- Venue: London Olympic Stadium
- Dates: 3 September
- Competitors: 13 from 10 nations

Medalists
- 1st place, gold medalist(s):  / Mickey Bushell / Great Britain
- 2nd place, silver medalist(s):  / Zhao Yufei / China
- 3rd place, bronze medalist(s):  / Yu Shiran / China

= Athletics at the 2012 Summer Paralympics – Men's 100 metres T53 =

The Men's 100 metres T53 event at the 2012 Summer Paralympics took place at the London Olympic Stadium on 3 September.

==Records==
Prior to the competition, the existing World and Paralympic records were as follows.

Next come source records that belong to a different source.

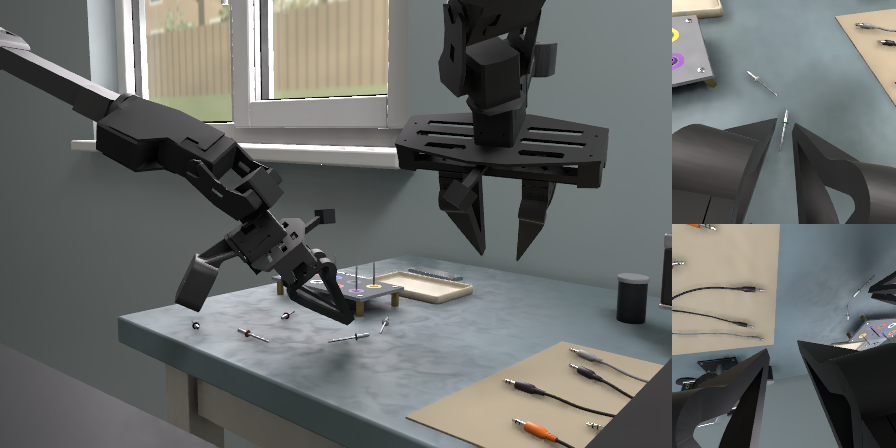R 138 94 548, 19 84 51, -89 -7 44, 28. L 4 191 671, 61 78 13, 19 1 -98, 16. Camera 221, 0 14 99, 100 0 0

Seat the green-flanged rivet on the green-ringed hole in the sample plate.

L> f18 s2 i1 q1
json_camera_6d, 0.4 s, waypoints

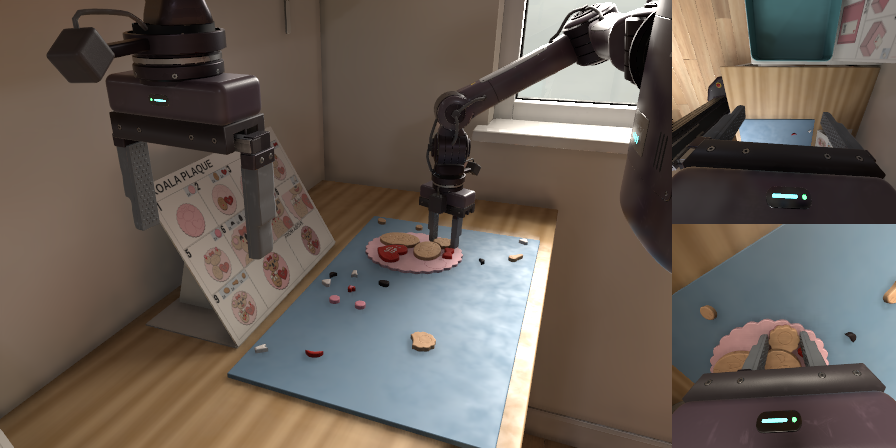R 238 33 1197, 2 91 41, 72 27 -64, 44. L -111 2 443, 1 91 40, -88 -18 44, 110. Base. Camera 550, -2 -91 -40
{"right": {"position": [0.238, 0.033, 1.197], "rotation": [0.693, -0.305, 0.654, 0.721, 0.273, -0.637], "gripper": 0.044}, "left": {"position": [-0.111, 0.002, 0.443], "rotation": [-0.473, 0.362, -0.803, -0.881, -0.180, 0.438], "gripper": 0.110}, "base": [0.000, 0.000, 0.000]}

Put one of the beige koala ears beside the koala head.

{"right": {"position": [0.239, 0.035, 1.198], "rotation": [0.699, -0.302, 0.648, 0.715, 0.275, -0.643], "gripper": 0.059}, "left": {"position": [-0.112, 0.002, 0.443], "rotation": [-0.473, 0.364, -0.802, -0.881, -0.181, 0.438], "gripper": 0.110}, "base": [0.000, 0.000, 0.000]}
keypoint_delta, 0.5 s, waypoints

| World record | Mickey Bushell (GBR) | 14.47 | Arbon, Switzerland | 24 June 2010 |
| Paralympic record | Yu Shiran (CHN) | 14.81 | Beijing, China | 16 September 2008 |
Broken records during the 2012 Summer Paralympics
| Paralympic record | Mickey Bushell (GBR) | 14.75 | London, United Kingdom | 3 September 2012 |

==Results==

===Round 1===
Competed 3 September 2012 from 10:15. Qual. rule: first 3 in each heat (Q) plus the 2 fastest other times (q) qualified.

====Heat 1====

| Rank | Athlete | Country | Time | Notes |
|---|---|---|---|---|
| 1 | Mickey Bushell | Great Britain | 14.86 | Q |
| 2 | Yu Shiran | China | 15.06 | Q, PB |
| 3 | Brian Siemann | United States | 15.32 | Q |
| 4 | Mohamed Bani Hashem | United Arab Emirates | 16.01 |  |
| 5 | Sopa Intasen | Thailand | 16.23 | SB |
| 6 | Jung Dong Ho | South Korea | 16.24 |  |
| 7 | Hitoshi Matsunaga | Japan | 16.79 |  |
|  |  |  | Wind: +0.3 m/s |  |

====Heat 2====

| Rank | Athlete | Country | Time | Notes |
|---|---|---|---|---|
| 1 | Brent Lakatos | Canada | 15.00 | Q |
| 2 | Zhao Yufei | China | 15.15 | Q, PB |
| 3 | Ariosvaldo Fernandes Silva | Brazil | 15.22 | Q |
| 4 | Hamad N M E Aladwani | Kuwait | 15.62 | q |
| 5 | Zach Abbott | United States | 15.82 | q |
| 6 | Pichet Krungget | Thailand | 16.49 | SB |
|  |  |  | Wind: -0.1 m/s |  |

===Final===
Competed 3 September 2012 at 19:20.

| Rank | Athlete | Country | Time | Notes |
|---|---|---|---|---|
| 1st place, gold medalist(s) | Mickey Bushell | Great Britain | 14.75 | PR |
| 2nd place, silver medalist(s) | Zhao Yufei | China | 15.09 | PB |
| 3rd place, bronze medalist(s) | Yu Shiran | China | 15.20 |  |
| 4 | Ariosvaldo Fernandes Silva | Brazil | 15.31 |  |
| 5 | Brent Lakatos | Canada | 15.31 |  |
| 6 | Brian Siemann | United States | 15.39 |  |
| 7 | Hamad N M E Aladwani | Kuwait | 15.47 | PB |
| 8 | Zach Abbott | United States | 15.51 |  |
|  |  |  | Wind: +0.2 m/s |  |

Q = qualified by place. q = qualified by time. PR = Paralympic Record. PB = Personal Best. SB = Seasonal Best.